Figure 3 is representative of tests with moderately high sensitivity and specificity, and is the appropriate model to use when test performance is unknown but thought to be acceptable. Figure 4 illustrates how tests with high specificity and low sensitivity are useful in ruling diagnoses in—SPin. If the prevalence of the condition is very low (as it is with screening), a test has to be very highly specific to reduce the number of false-positive results to an acceptable level. Figure 5 illustrates that the more sensitive a test, the better it is at ruling out a diagnosis—SNout. Figure 6 illustrates how post-test probability changes with a series of tests (including items from the history and examination). The logarithmic axis enables the graph to show the discriminatory power of the tests at the ends of the spectrum.

Figure 4

SpIn—rule of thumb for using a test with high specificity and low sensitivity. For example, HbA1c≥6.5% for diagnosing diabetes has 99% specificity and 30% sensitivity, and positive and negative likelihood ratios 30 and 0.7.6 The horizontal line shows the threshold for action. Upward-sloping lines point to positive predictive values. Downward-sloping lines point to negative predictive values. The angles of the prediction lines reflect the likelihood ratios. Thick prediction lines show results that change management. Thin prediction lines show results that will not change management. The gentle downward and steep upward slopes of the prediction lines reflect the combination of low sensitivity and high specificity. This figure is only reproduced in colour in the online version.

Figure 5

SnOut—rule of thumb for using a test with high sensitivity and low specificity. For example genetic typing for coeliac disease has 99% sensitivity and 54% specificity, and positive and negative likelihood ratios 2.2 and 0.02.7 The horizontal line shows the threshold for action. Upward-sloping lines point to positive predictive values. Downward-sloping lines point to negative predictive values. The angles of the prediction lines reflect the likelihood ratios. Thick prediction lines show results that change management. Thin prediction lines show results that will not change management. The steep downward and gentle upward slopes of the prediction lines reflect the combination of high sensitivity and low specificity. This figure is only reproduced in colour in the online version.

Figure 6

The blue line shows how the post-test probability of HIV rises as more diagnostic information becomes available from the history, examination and laboratory tests. In contrast to figures 2–4, the vertical scale is logarithmic in order to expand the scope of the extremes of the axis. With log scaling, the graph can show how the final test (HIV western blot) limits the false-positive rate to less than around 1 in 10 000—anything less than this is unacceptable for diagnosing HIV. The Figure is adapted from Henríquez.8 Probabilities in the labels are qualitatively, but not quantitatively, accurate. This figure is only reproduced in colour in the online version.
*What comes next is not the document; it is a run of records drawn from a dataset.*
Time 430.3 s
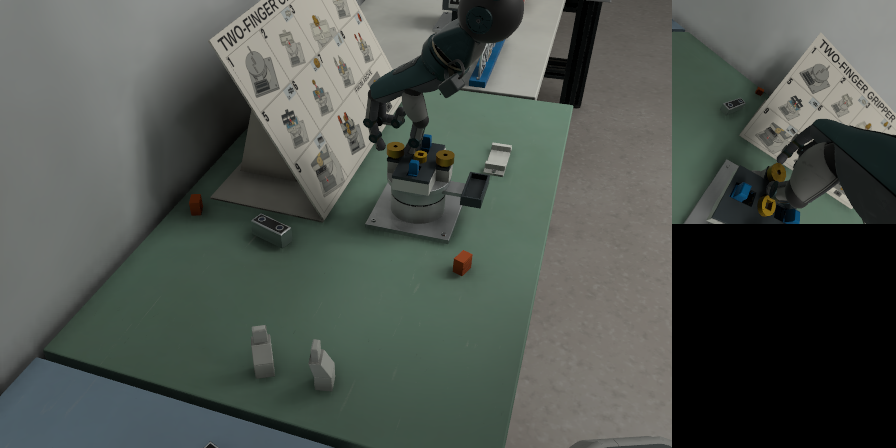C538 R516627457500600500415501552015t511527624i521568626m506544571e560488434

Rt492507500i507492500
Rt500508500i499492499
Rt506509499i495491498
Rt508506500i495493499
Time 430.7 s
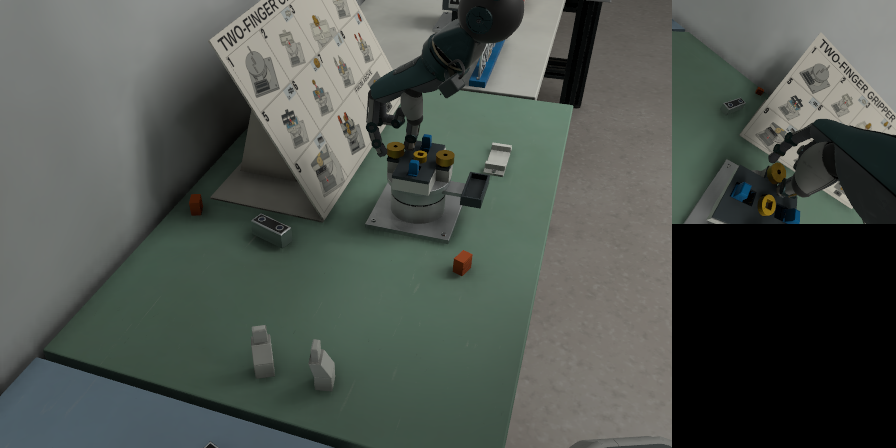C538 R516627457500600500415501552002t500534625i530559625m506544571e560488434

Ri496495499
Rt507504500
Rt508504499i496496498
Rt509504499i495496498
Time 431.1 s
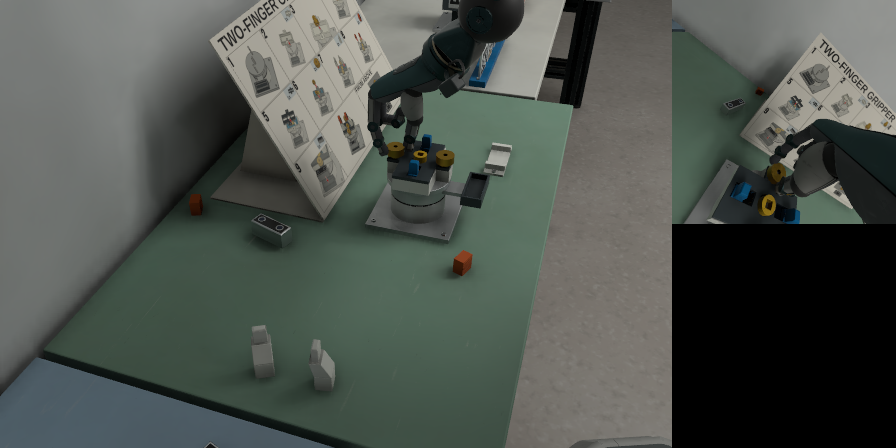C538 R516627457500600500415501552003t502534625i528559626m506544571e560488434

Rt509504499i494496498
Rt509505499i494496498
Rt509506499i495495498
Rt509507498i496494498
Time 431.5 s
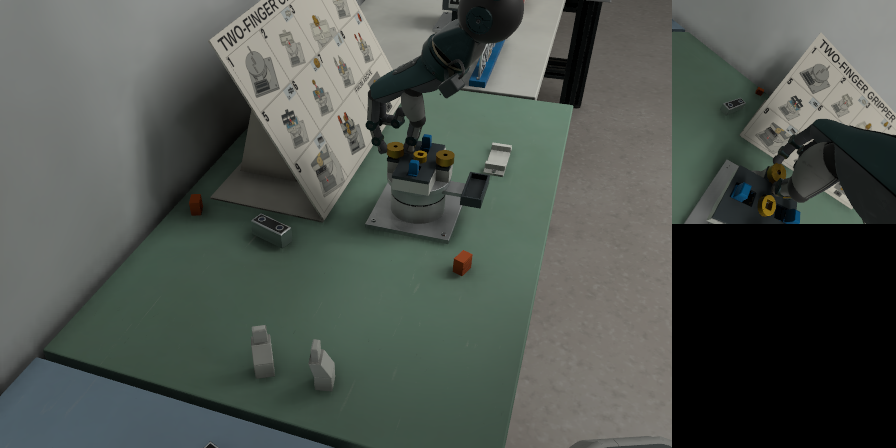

Principle 3. Test efficiently

This principle is about doing things right. For example, a test should not be repeated when the result is already available or the result will not change (as with genetic tests and when the clinical indications have not altered). Results of tests should be clearly recorded and made available or communicated to any other physician caring for the patient.

Principle 4. Consider the value (and affordability) of a test before requesting it

This principle is about doing the right thing. For example, a test should not be requested if its expected benefits are outweighed by its risks and costs.9–11 It can be difficult to assess the value of a test when the risks are uncertain or if the clinical benefits take some time to become apparent.

Corollaries: High-cost tests can provide high value if the clinical benefits are substantially greater than the risks of adverse effects and the costs. The latest technology should be used only when shown to be more cost-effective than established tests.12 The reason for testing should never be that it is a habit, the departmental routine, or the policy, or what senior colleagues (are thought to) expect. Commissioners will want to consider the affordability as well as the value of tests—in other words, a test might provide high value, but other demands on the budget could provide higher value.

Principle 5. Be aware of the downsides and drivers of overdiagnosis

Overdiagnosis is more common and less well understood than it ought to be[13].

The downsides of overdiagnosis include the negative effects of unnecessary labelling, the harms of unneeded tests and therapies, and the opportunity costs of wasted resources that could be better used to treat or prevent genuine illness.

The drivers of overdiagnosis include technological changes detecting ‘incidentalomas’ and ever smaller ‘abnormalities’ financial, career and cultural incentives rewarding increased testing and treating while penalizing underdiagnosis but not overdiagnosis; widening disease definitions; and the positive feedback loop in which detecting smaller/milder/earlier changes leads to overestimation of the prevalence of disease, and then to overestimation of the benefit of treatment, which fuels the drive to overdiagnose.

Principle 6. Confront uncertainties

Patients should be helped to embrace the many uncertainties they (and their healthcare providers) face. Many diseases are gradual and progressive, analogue processes not digital events. Many conditions cannot be diagnosed or excluded by tests—for example, dementia and wellness. Thresholds and limits are often chosen for convenience, not because they reflect nature. Thresholds and limits create artificial categories that are misleading if they are misunderstood as boundaries between having and not having a disease, or between having and not having a risk. There is a penumbra of uncertainty around every test result due to statistical variation (which is measurable and therefore visible), and risk of bias (which is not measurable, and therefore invisible—the risk has to be estimated by critical appraisal). Results can be falsely positive, or falsely negative, or truly inconclusive. No test can give a precise prognosis for survival. Prognostic results should be explained in terms of both the average (median or mean) and the distribution in the comparator population—the characteristic long tail of the survival curve can provide reason for optimism.13

Principle 7. Follow a patient-centred approach when testing

When patients request testing, address the concerns that prompted the request.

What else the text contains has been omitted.